I find it more difficult to imagine “retargeting” the meaning of ‘downhill’ for flowing water. And, if you postulate some artificial environment (iron balls rolling on a table with magnets placed underneath the table) in which mechanics plus dissipation leads to some tunable result, … well then i might agree to call that process an optimization process.
You can do gradient descent (optimisation) on arbitrary 1D / 2D functions with it—and adding more dimensions is not that conceptually challenging.
I am not sure what optimisation problem can’t easily have cold water poured on it ;-)
Also, “retargetability” sounds as though it is your own specification.
I don’t see much about being “retargetable” here. So, it seems as though this is not a standard concern. If you wish to continue to claim that “retargetability” is to do with optimisation, I think you should provide a supporting reference.
FWIW, optimisation implies quite a bit more than just monotonic increase. You get a monotonic increase from 2LoT—which is a different idea, with less to do with the concept of optimisation. The idea of “maximising entropy” constrains expectations a lot more than the second law alone does.
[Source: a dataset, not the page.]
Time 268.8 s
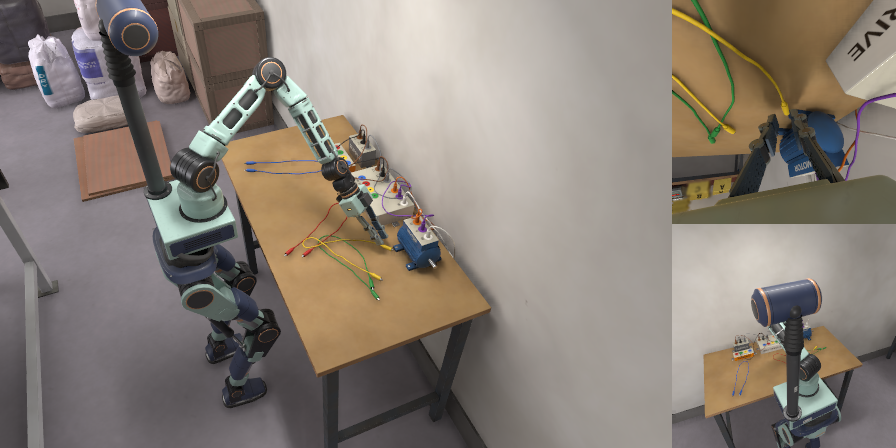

My jaw dropped—since I was unable to find a sympathetic reading of your comment. You seemed to be expressing approval of material which I disapproved of.
However, I think I have now managed to find a plausible sympathetic reading—and it turns out that we don’t really have a disagreement.
I’m pretty sure you’re still not using the word “optimization” in the sense of the phrase “optimization process” as used on Less Wrong. An optimization process doesn’t have to be a process that maximizes an explicitly-defined utility function; the function can be implicit in its structure or behaviour.
It’s not really the same as the sense of “optimization” described in the aforelinked Wikipedia article, which isn’t the subject of this discussion post. The terminology of “optimization processes” is used to analyze dynamics acting within a system.